If that was the case then the sword is a plain, un-magical sword that is incredibly well made and sharp. The fancy sword was made to look good (as was Wonse's nephew). It looked like a king's sword should look - encrusted in jewels and very shiny. But it was probably just a piece of crap that broke the first time a real sword hit it.
So - taking G!G! as a one-off book, we simply do not have enough evidence to say whether Carrot's sword has power in the hand of a king or a leader of men. And if Terry had left the series at just that one book we would never know.
swreader wrote: It seems much more likely to me that by the time Terry finished GG, he knew perfectly well he was going to write at least M at A--there are too many questions left unanswered.

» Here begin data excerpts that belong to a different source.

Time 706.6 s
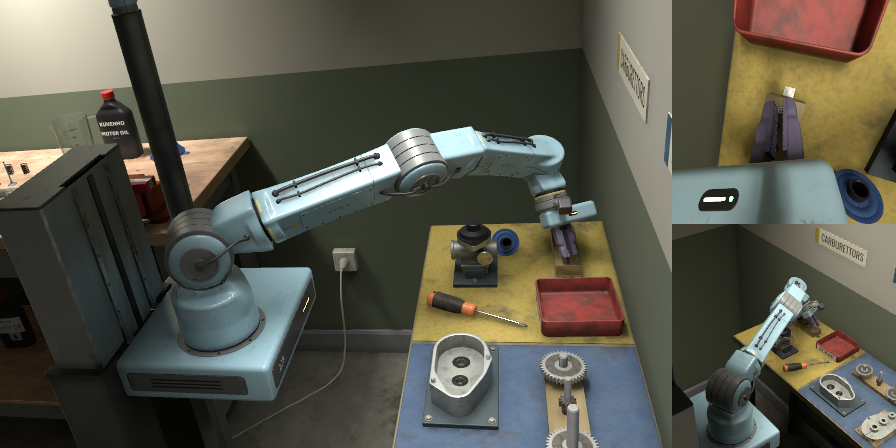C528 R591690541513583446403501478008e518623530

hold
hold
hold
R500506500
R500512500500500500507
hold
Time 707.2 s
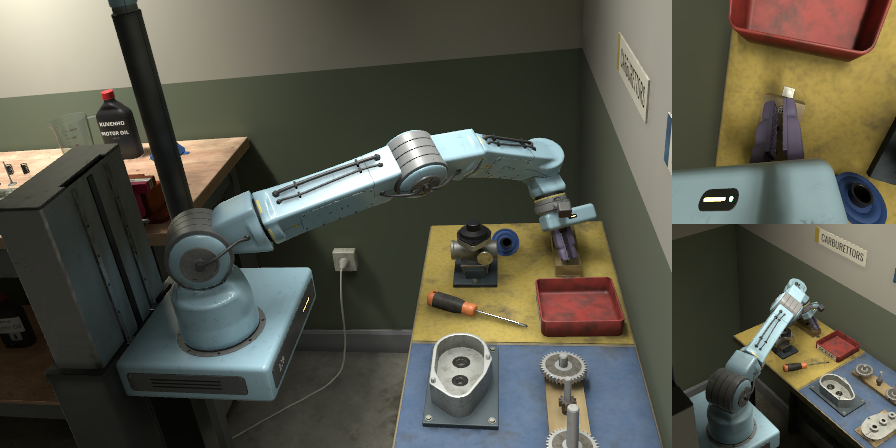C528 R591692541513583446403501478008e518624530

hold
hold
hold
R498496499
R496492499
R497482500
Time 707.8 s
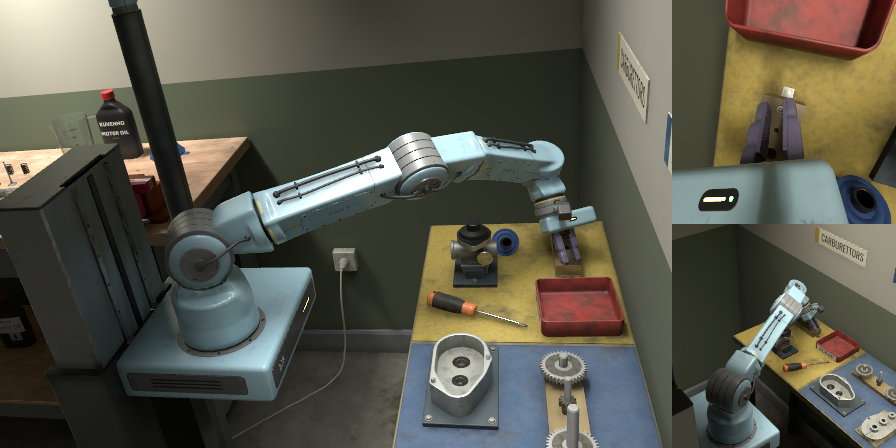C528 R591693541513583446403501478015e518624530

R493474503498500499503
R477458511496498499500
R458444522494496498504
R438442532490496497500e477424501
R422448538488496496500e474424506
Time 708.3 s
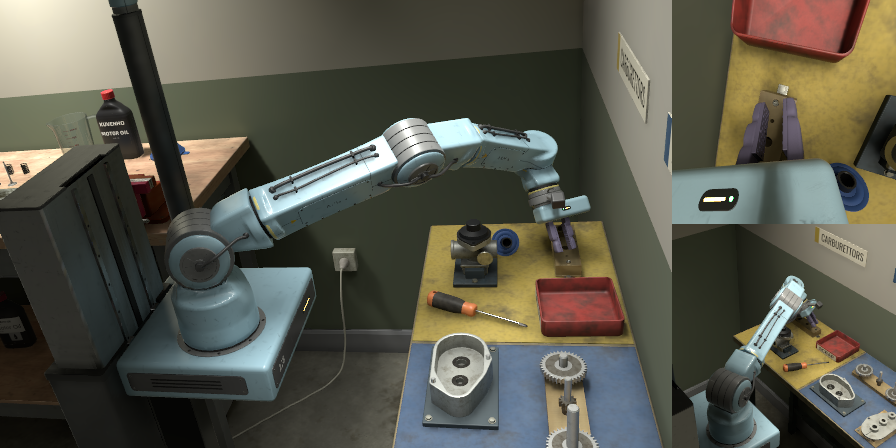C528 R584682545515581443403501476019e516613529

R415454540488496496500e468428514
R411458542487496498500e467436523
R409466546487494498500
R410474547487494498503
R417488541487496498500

"Insisting"? No I don't think I ever insisted that was the case and no I don't have any interview qutes to support the idea that it might have been a one-off. I'll agree that G!G! left some questions that people would want to know the answer to - but they didn't have to be answered. In the same way, people are always asking Terry what happened to Esk and Simon after Equal Rites - well he didn't feel obliged or motivated to write another book about them and he could have left G!G! as it was.swreader wrote:
I know that you keep insisting that GG was intended to be (at the time he wrote it ) a one-off book. Do you have any interview quotes that support this?
we had a witch look at it. In case it was magic. But it isn't. Quite the most unmagical sword she'd ever seen, she said.
mspanners wrote:Trish ..... YOU HAVE NOT GOT ALL THE WATCH BOOKS !!!!!!![]()
I am assuming you have not read them yet?
swreader wrote:And let me expand on the sword as literary device...
[T]he sword survives the Dragon's fire--and the plunge into the pond. It's there because Terry needs it to be there.
In the final scene with Wonse Terry is making a pointed contrast between the types of government that these two people want. Wonse's sword-- false, glittery but not real-- is a metaphor for his view of government. But Wonse is trying to kill the Patrician with that sword. It may have been false--but I suspect (and so does the Patrician) that Wonse would have killed him with that sword had Vimes not acted. The sword, then, is part of the contrast between what is being developed as a workable (if not perfect) government which takes the weaknesses and follies of the general public into account, and the self-aggrandizing government with Wonse as an eminence grise because of the contempt with which Wonse regards every one but himself.
Emerson: "A foolish consistency is the hobgoblin of little minds."
You probably are the rightful king of some country... you'll have a magic sword, only it won't look magic, you see, until it's time for you to manifest your destiny.